Alcuni fattori riproduttivi come la prima mestruazione e la menopausa precoci, l’aver fatto figli in giovane età, eventi come l’aborto, i figli nati morti e gli interventi di asportazione dell’utero possono diventare dei fattori di rischio indipendenti per le malattie cardiovascolari nella donna. È quanto sostiene uno studio inglese. A parlarcene la dottoressa Sanne Peters dell’Università di Oxford e prima autrice della ricerca in questione

Le malattie cardiovascolari sono le maggiori responsabili di morte e disabilità a livello mondiale in entrambi i sessi e il perché ci si ammala di esse non è certo un mistero. Tolte le forme congenite, nelle quali l’ereditarietà gioca un ruolo importante, le restanti cause sono l’ipertensione, il vizio del fumo, la mancanza di movimento, il sovrappeso e l’obesità, il diabete mellito e i valori elevati di colesterolo e di trigliceridi. Si tratta dei tradizionali fattori di rischio di ampia ricaduta sulla salute che fanno capo a uno stile di vita sbagliato ancora piuttosto frequente in ambo i sessi.

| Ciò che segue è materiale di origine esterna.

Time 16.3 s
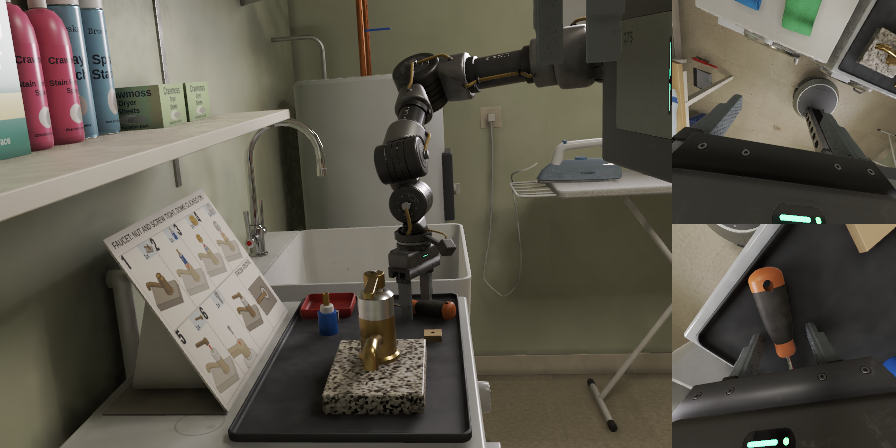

Nelle donne, tuttavia, vi è ragione di credere che il rischio di malattia cardiovascolare sia associabile anche a particolari eventi riproduttivi. Da più parti giungono indicazioni che eventi come la prima mestruazione e la menopausa precoci siano responsabili di un rischio cardiovascolare maggiore. Così pure l’asportazione dell’utero e delle ovaie. Sintonizzati sulla stessa lunghezza d’onda vi sarebbero anche i casi di aborto spontanei ma più per quanto riguarda le ricadute di malattia coronarica e ictus. I casi di bimbi nati morti invece sono stati associati a un rischio cardiovascolare minimo per le mamme, privo di rilevanza statistica. Mentre s’è visto che lo svezzamento dei figli incide eccome e in pari misura su entrambi i sessi. Il confronto non è fra papà e mamma, che fanno registrare su per giù lo stesso rischio di malattia cardiovascolare man mano che gli anni passano. Il paragone è invece con uomini e donne senza figli, privi cioè della consueta carovana di apprensioni e mansioni proprie di chi i figli da accudire li ha avuti. In altre parole, i fattori biologici che distinguono i due sessi sono meno importanti di quelli sociali, comportamentali e psicologici che accomunano entrambi i genitori rispetto alla recrudescenza del rischio cardiovascolare.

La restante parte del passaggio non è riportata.